O amor deles

Notícias Magazine

Mildred Delores era mestiça e Richard Loving era branco e essas contingências impediam quase tudo no seu amor. Havia uma lei, a Virginia’s Racial Integrity Act, Lei da Pureza Racial da Virgí­nia, de 1924, ainda vigente quando aquele amor acontecia no final da década de 1950 e naquele estado americano. Tirando o quase tu­do ficava o tudo que era o amor deles. Em 1958, ela, 18 anos, ele, 24, meteram-se no carro e foram casar-se a um pouco mais de cem qui­lómetros para norte, em Washington, capital do país que fazia fil­mes. No Colonial, cinema do meu bairro, em Luanda, passavam fil­mes de aventuras, os melhores para formar um garoto de qualquer parte do mundo. Bons contra maus, e só. Para aprender o resto eu tinha mais moderno: bastava voltar para casa, onde viviam o meu tio Afonso, branco, e a sua mulher Idalina, mestiça.

Mildred e Richard eram meus contemporâneos, digo isto para que se saiba que estou preparado para os compreender, mais até do que a O Sangue dos Bárbaros, em que John Wayne fazia de Gengis Khan e vi no Colonial. Mildred tinha saias plissadas, co­mo a minha mãe, e Richard talvez conduzisse uma carrinha Stu­debaker, como o meu pai. Eu não estava, ainda, era preparado pa­ra compreender o essencial deles, aquela coisa do amor cercado por uma impossibilidade. Mildred e Richard Loving foram tam­bém os protagonistas do Loving Case judiciário e de The Loving Story jornalístico que –­ além de dar extraordinários títulos, o Ca­so Amoroso e História de Amor – revolucionou a América quan­do, em 1967, o Supremo Tribunal acabou, por causa deles, com a lei absurda. Se me permitem, tudo minudências quando compa­rado com o amor proibido de Mildred e Richard.

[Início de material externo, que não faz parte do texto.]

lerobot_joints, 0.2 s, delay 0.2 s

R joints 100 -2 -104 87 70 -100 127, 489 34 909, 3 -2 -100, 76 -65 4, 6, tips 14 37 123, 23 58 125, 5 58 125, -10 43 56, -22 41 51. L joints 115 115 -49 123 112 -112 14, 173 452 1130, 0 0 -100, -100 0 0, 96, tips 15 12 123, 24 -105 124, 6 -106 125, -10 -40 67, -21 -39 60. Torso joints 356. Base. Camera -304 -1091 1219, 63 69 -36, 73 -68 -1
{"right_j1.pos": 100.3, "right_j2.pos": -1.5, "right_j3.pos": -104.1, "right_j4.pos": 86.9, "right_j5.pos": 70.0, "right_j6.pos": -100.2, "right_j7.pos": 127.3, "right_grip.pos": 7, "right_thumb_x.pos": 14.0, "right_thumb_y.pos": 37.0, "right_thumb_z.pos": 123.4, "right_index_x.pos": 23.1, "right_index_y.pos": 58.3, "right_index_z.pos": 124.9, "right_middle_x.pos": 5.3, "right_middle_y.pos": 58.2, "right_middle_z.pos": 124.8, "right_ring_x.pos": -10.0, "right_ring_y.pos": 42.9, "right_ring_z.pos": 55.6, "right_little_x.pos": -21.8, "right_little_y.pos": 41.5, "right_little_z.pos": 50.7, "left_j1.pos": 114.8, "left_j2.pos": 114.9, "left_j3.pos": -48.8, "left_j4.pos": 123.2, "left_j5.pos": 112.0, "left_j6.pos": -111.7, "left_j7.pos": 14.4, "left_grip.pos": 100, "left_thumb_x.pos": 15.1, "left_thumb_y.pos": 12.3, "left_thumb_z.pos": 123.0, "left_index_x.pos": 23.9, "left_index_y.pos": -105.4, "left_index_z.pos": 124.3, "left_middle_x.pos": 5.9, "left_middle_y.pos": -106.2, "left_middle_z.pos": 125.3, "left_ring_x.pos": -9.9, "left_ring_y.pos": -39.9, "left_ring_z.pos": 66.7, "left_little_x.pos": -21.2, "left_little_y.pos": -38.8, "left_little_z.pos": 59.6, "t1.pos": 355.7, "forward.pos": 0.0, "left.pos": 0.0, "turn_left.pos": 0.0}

Eles amavam-se e, para os outros, eles não podiam amar-se, ora porque ela era nobre e ele plebeu, ela era dos Capuletos, ele dos Montecchios, o que quiserem, mas deixo cair os acasos pa­ra me ficar pela vida daqueles dois. Os dois. Gostaria de saber o que o cerco lhes fez. Em 1958, Central Point, a cidadezinha de am­bos, tinha poucas centenas de olhos para driblar. Nas ruas nunca andaram de mãos dadas, mas iam mais agarrados, embora não se vendo, do que todos os adolescentes com que se cruzavam. Outras vezes, ele ia pegá-la num lugar ermo ou, aprendendo com o tem­po, no cruzamento mais exposto, porque assim se enganam as suspeitas. De Studebaker iam até Chesapeake Bay. Talvez a car­rinha tivesse rádio e se ouvisse a mais recente canção de Patsy Cli­ne, Three Cigarretes in a Ashtray, e ele, sentindo que ela o olhava, confirmava. Mildred olhava Richard. E Mildred dizia: «Três? Que tola, o cinzeiro só tem dois cigarros.» E eles davam-se as mãos, co­mo felizmente lhes era proibido na sua cidadezinha, o que lhes da­va o prémio de se darem as mãos como ninguém o fazia em todo o estado da Virgínia.

Passavam Williamsburg, onde o tal impedimento co­meçara – os primeiros negros daquela América desembarcaram lá, vindos da minha terra, Luanda. E se eu, com dez anitos, por um qualquer acaso aparecesse naquela cabina do Studebaker e lhes dissesse que havia mundo em que o seu amor poderia ser público, eles ficariam menos surpreendidos com a minha aparição do que com o interesse do mundo em vê-los. A carrinha seguia para o grande porto de Norfolk e, eu, armado em esperto, dir-lhes-ia que ali, exatamente meio século depois, haveria o comício de um pre­to que ia ser presidente. Eles não me ouviam, só se queriam olhar. E se calhar faziam bem. Foi olhando-se que eles fizeram, como poucos, com que eu pudesse ver, no fim do comício, um velho bur­guês preto, caminhando sozinho e martelando estas palavras: «Eu vivi isto. Eu vivi isto.»

Foram casar-se mas nada mudou quando regressaram a Central Point. Escondiam as mãos dadas, os beijos e os olhares, sempre incrédulos que houvesse quem não visse. Um dia, a polí­cia invadiu-lhes a casa e o xerife apanhou-os na cama: «Quem é es­ta mulher?» Foi Mildred que respondeu: «Sou a mulher dele.» Fo­ram condenados a um ano. Um dia ele morreu, aos 41 anos, num acidente de estrada. Nem aí ela acreditou em Patsy Cline, que aca­ba cantando, assim: «(…) sento-me sozinha/e vejo um cigarro que arde.» Mildred deve ter dito: «Que tola, são dois cigarros.»